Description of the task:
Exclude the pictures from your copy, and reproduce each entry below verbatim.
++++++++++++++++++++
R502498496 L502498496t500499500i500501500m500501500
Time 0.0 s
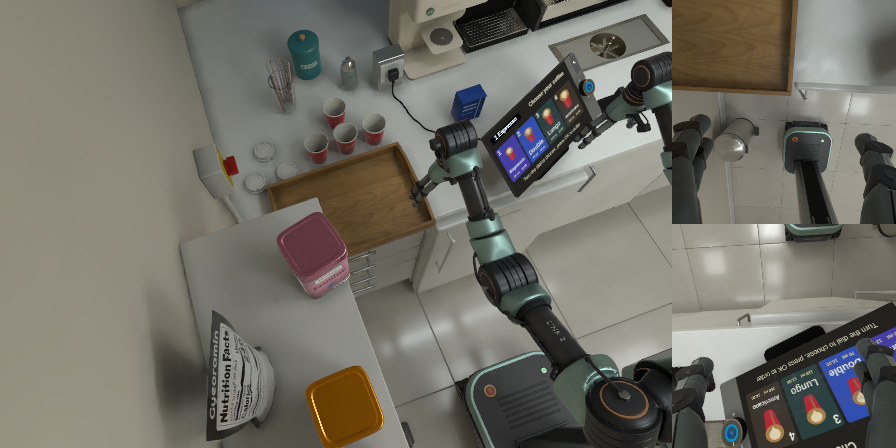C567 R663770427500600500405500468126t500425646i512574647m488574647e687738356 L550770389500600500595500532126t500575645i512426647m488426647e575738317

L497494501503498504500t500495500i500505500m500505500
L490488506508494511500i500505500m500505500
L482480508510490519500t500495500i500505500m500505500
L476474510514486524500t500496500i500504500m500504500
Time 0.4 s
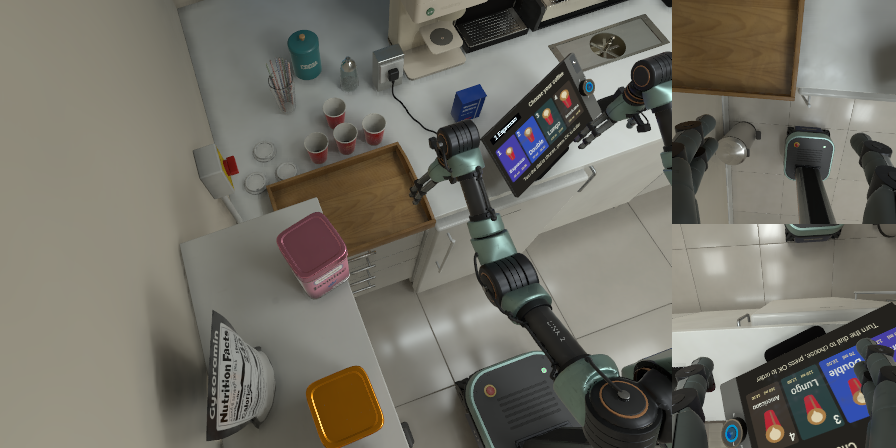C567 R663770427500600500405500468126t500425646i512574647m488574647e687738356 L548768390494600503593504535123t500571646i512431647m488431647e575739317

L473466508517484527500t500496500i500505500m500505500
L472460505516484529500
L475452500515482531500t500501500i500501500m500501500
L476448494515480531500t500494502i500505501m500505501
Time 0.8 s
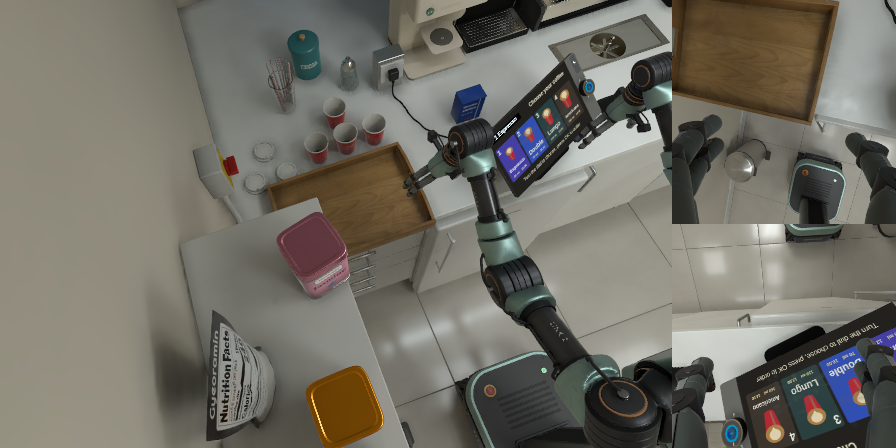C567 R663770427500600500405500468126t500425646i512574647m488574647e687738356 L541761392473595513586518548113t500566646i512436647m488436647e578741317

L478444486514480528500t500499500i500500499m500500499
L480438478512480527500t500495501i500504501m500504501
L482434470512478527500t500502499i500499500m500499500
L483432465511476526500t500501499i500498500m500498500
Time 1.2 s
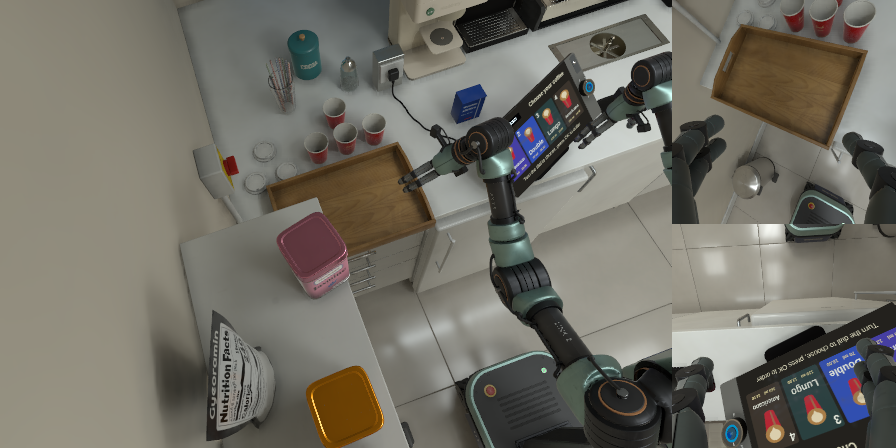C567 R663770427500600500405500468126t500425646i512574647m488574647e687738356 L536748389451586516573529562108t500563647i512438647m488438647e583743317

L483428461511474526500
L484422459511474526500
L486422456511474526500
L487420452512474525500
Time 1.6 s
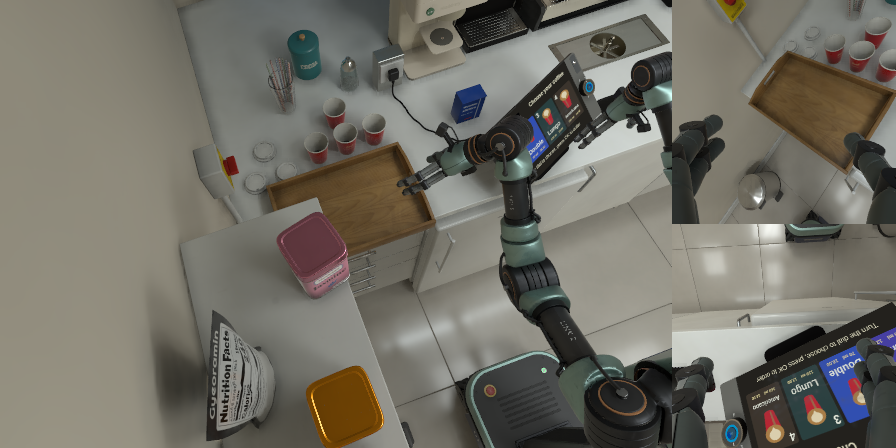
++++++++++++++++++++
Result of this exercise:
R502498496 L502498496t500499500i500501500m500501500
Time 0.0 s
C567 R663770427500600500405500468126t500425646i512574647m488574647e687738356 L550770389500600500595500532126t500575645i512426647m488426647e575738317

L497494501503498504500t500495500i500505500m500505500
L490488506508494511500i500505500m500505500
L482480508510490519500t500495500i500505500m500505500
L476474510514486524500t500496500i500504500m500504500
Time 0.4 s
C567 R663770427500600500405500468126t500425646i512574647m488574647e687738356 L548768390494600503593504535123t500571646i512431647m488431647e575739317

L473466508517484527500t500496500i500505500m500505500
L472460505516484529500
L475452500515482531500t500501500i500501500m500501500
L476448494515480531500t500494502i500505501m500505501
Time 0.8 s
C567 R663770427500600500405500468126t500425646i512574647m488574647e687738356 L541761392473595513586518548113t500566646i512436647m488436647e578741317

L478444486514480528500t500499500i500500499m500500499
L480438478512480527500t500495501i500504501m500504501
L482434470512478527500t500502499i500499500m500499500
L483432465511476526500t500501499i500498500m500498500
Time 1.2 s
C567 R663770427500600500405500468126t500425646i512574647m488574647e687738356 L536748389451586516573529562108t500563647i512438647m488438647e583743317

L483428461511474526500
L484422459511474526500
L486422456511474526500
L487420452512474525500
Time 1.6 s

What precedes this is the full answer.